Pharma Data Utilization
Categories
A number of important data utilization categories must be considered across this lifecycle when establishing a data governance model.
- Contemporaneous Decision Support—offering data access to stakeholders just-in-time for any/every experiment/process result. These interfaces support both experimentation-specific decisions (i.e., the results of an experiment in discovery—is this material the appropriate identity and composition to subject to a bioassay?); and release decisions (i.e., for a collection of test results from different experiments, is the material appropriate for a downstream process operation?)
- Comparative Analysis—reference-type comparisons: being able to compare data from a variety of experiments, samples, and other variables is essential to glean various insights (longitudinal and serial trends, standard-to-sample differences, etc.)
Attributes
Implementation of systems based on these use cases require the following attributes to be carefully considered:
- Lowering Data Access Utilization Barriers—in addition to the types of decision support use cases identified above, establishing data governance which minimizes access barriers, while maintaining data security is essential to overall success.Stakeholders must consider:
- The distribution of data sources (data entry/capture systems, data generating instruments and equipment); just-in-time, network-based access to stream data from the source to accessible repositories
- The degree to which data sets are tagged to enable facile queries (scientifically relevant tags including chemical structure query, spectral feature-type queries)
- Support for Format and Technique Agnostic Tools—based on the volume and variety of data formats from the collection of data-producing sources, data governance must include subsystems which serve as conversion and normalization microservices. This allows for data consumers to rely on access to datasets without having to depend on format and technique specific access and presentation interfaces.

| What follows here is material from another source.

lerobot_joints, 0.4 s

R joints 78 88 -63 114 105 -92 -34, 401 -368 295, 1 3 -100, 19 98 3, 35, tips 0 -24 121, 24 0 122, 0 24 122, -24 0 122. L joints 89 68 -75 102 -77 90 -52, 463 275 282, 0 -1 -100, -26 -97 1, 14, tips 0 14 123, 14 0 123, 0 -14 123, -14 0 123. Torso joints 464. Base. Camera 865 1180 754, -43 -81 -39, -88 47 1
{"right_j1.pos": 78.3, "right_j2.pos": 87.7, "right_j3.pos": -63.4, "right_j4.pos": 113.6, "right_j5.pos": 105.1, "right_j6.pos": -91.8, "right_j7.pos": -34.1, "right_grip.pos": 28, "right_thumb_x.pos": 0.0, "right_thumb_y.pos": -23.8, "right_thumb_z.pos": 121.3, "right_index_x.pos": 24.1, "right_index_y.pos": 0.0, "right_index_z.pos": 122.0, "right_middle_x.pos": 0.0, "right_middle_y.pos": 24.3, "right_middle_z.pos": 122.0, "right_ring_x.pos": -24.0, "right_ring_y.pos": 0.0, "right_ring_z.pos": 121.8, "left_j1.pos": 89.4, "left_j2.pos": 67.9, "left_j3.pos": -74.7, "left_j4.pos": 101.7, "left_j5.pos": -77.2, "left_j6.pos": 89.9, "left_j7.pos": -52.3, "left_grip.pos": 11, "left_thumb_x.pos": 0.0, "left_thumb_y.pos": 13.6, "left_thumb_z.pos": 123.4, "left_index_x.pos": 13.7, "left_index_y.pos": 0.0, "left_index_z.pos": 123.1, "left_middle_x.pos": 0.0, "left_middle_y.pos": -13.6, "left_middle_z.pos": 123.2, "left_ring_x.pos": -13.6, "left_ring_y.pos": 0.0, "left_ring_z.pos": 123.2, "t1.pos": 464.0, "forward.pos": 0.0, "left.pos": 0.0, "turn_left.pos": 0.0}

- Access Points and Consumer Demographics Accounting—when implementing such access points, stakeholders should carefully consider how data consumers will interact with data, upon execution of queries.
Relevant priorities should include:
- The type of software interface (browser or federated user interfaces); the structure and types of queries (SQL and RestAPI-based, form-based, text/natural language based)
- How results are displayed/presented
- Decisions made with such query output
Predictive Models Based on Machine Learning
Finally, the most recent addition to most data governance strategies is the consideration for systems to produce query outputs that serve as training sets for predictive models. As data is produced by an enterprise-wide collection of data sources, and each dataset is given context (re: sample, experiment, and acquisition method), firms can utilize the systems above to produce such training sets. This can be accomplished by including RestAPI-based access to data utilization systems and include a JSON-based conversion utility. This allows facile incorporation into various ML systems—both on the cloud and on-premises systems.
Conclusion
Stakeholders are challenged to implement strategies to support effective data usage across the pharmaceutical lifecycle. While this challenge can appear daunting, designing a data governance model using the considerations described above can lead to the discovery of better medicines, more efficient matriculation of R&D project timelines, and ultimately implementation of predictive models for the next generation of vital, life-saving therapies. Industry stakeholders should also consider practical access, format, and presentation requirements when developing such data governance with particular emphasis on data conversion, normalization, and presentation microservices implementation.